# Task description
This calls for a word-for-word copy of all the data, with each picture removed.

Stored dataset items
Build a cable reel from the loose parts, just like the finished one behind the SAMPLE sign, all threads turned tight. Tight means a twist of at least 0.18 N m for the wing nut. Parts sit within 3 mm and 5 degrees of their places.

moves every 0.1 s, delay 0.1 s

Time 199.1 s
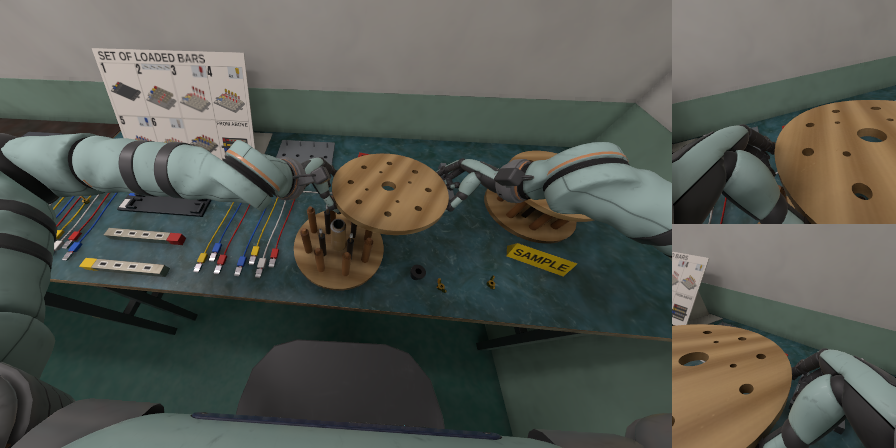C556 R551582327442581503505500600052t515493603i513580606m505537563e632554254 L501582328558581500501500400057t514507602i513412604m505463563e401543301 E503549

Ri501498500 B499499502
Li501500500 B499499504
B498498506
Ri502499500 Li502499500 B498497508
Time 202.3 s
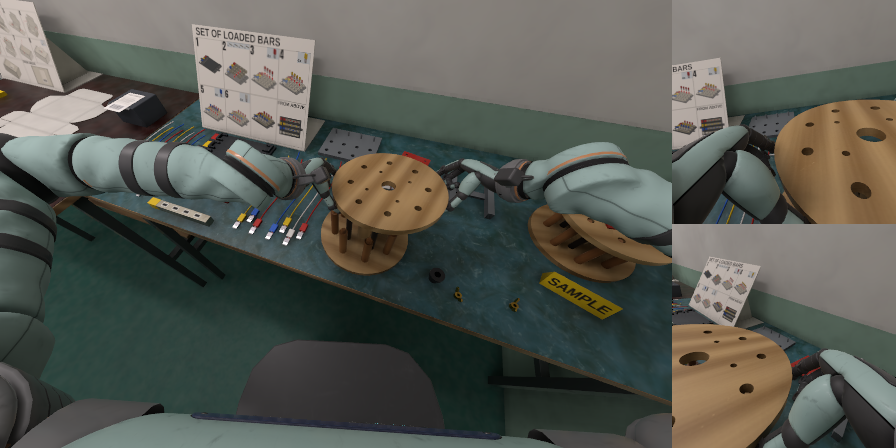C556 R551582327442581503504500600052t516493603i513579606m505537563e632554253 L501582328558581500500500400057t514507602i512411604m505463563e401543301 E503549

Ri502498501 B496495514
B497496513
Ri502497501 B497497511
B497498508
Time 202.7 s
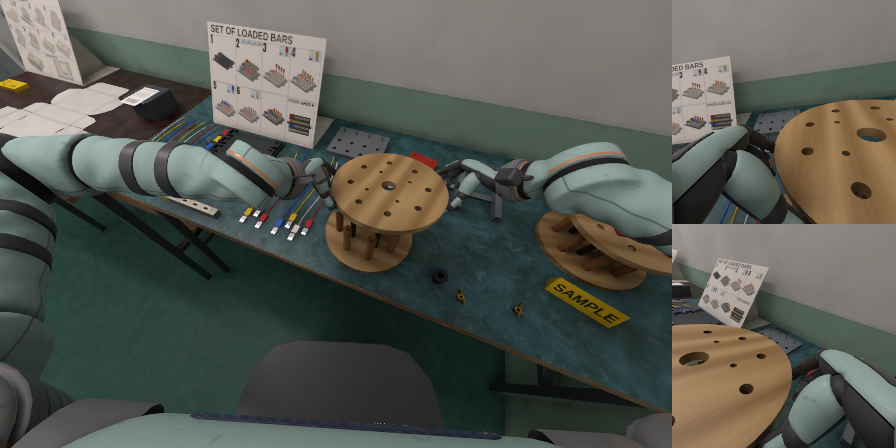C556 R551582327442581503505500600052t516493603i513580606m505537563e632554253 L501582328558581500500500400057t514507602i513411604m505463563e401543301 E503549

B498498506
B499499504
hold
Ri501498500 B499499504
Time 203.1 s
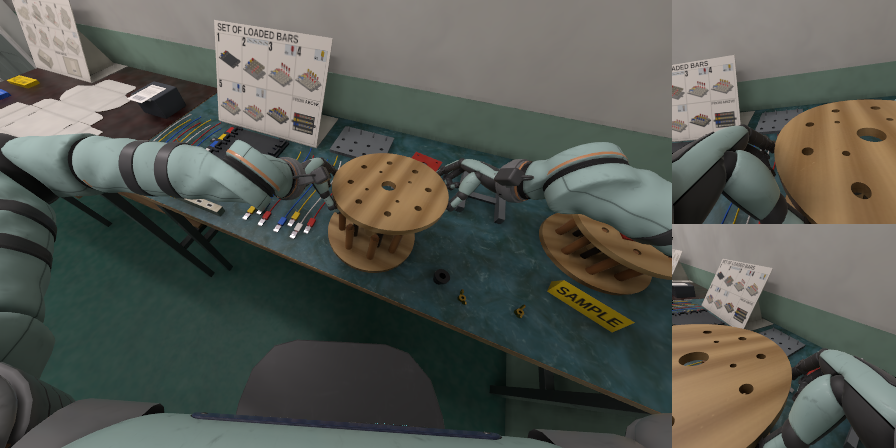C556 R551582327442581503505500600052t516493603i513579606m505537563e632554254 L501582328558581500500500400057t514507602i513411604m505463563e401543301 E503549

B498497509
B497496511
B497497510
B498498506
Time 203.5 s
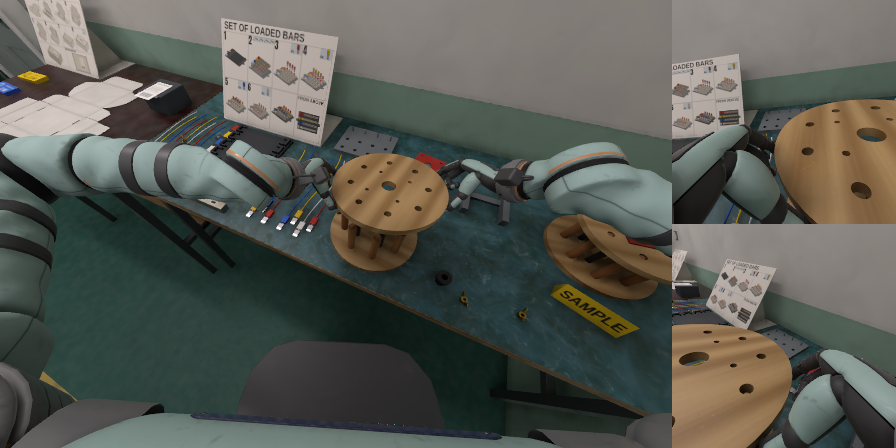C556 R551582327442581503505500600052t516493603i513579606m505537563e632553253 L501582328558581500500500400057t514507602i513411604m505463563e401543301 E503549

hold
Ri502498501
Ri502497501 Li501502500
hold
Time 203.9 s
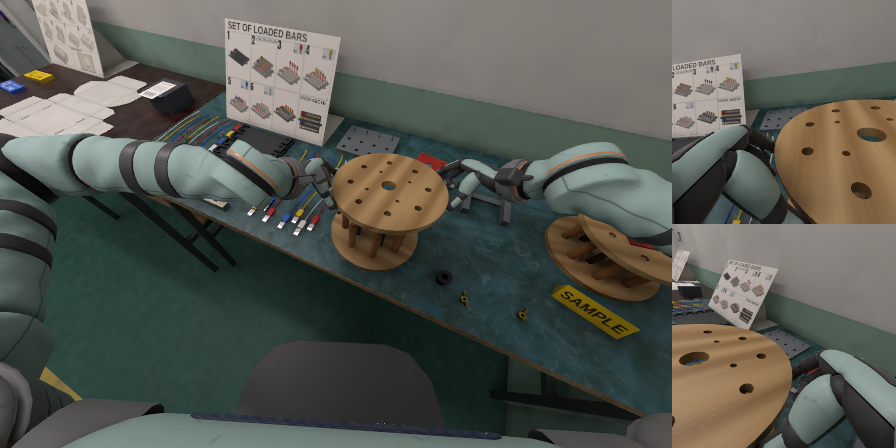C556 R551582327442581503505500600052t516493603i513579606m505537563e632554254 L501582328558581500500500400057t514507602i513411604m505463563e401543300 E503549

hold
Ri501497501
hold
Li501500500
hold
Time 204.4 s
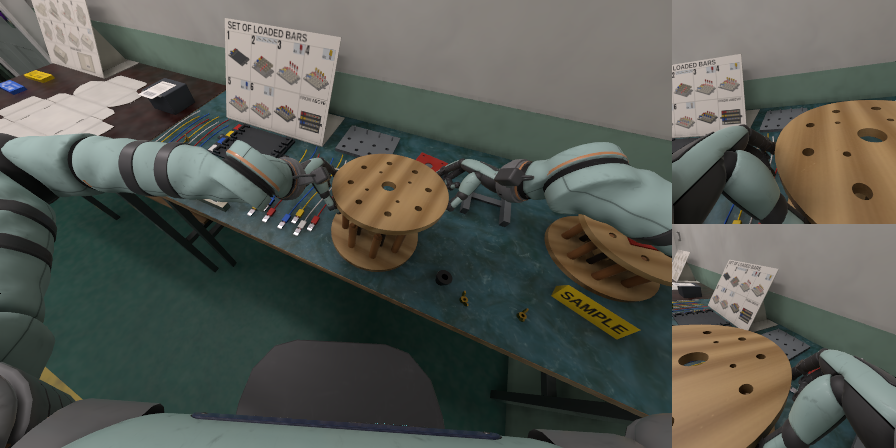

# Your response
Build a cable reel from the loose parts, just like the finished one behind the SAMPLE sign, all threads turned tight. Tight means a twist of at least 0.18 N m for the wing nut. Parts sit within 3 mm and 5 degrees of their places.

moves every 0.1 s, delay 0.1 s

Time 199.1 s
C556 R551582327442581503505500600052t515493603i513580606m505537563e632554254 L501582328558581500501500400057t514507602i513412604m505463563e401543301 E503549

Ri501498500 B499499502
Li501500500 B499499504
B498498506
Ri502499500 Li502499500 B498497508
Time 202.3 s
C556 R551582327442581503504500600052t516493603i513579606m505537563e632554253 L501582328558581500500500400057t514507602i512411604m505463563e401543301 E503549

Ri502498501 B496495514
B497496513
Ri502497501 B497497511
B497498508
Time 202.7 s
C556 R551582327442581503505500600052t516493603i513580606m505537563e632554253 L501582328558581500500500400057t514507602i513411604m505463563e401543301 E503549

B498498506
B499499504
hold
Ri501498500 B499499504
Time 203.1 s
C556 R551582327442581503505500600052t516493603i513579606m505537563e632554254 L501582328558581500500500400057t514507602i513411604m505463563e401543301 E503549

B498497509
B497496511
B497497510
B498498506
Time 203.5 s
C556 R551582327442581503505500600052t516493603i513579606m505537563e632553253 L501582328558581500500500400057t514507602i513411604m505463563e401543301 E503549

hold
Ri502498501
Ri502497501 Li501502500
hold
Time 203.9 s
C556 R551582327442581503505500600052t516493603i513579606m505537563e632554254 L501582328558581500500500400057t514507602i513411604m505463563e401543300 E503549

hold
Ri501497501
hold
Li501500500
hold
Time 204.4 s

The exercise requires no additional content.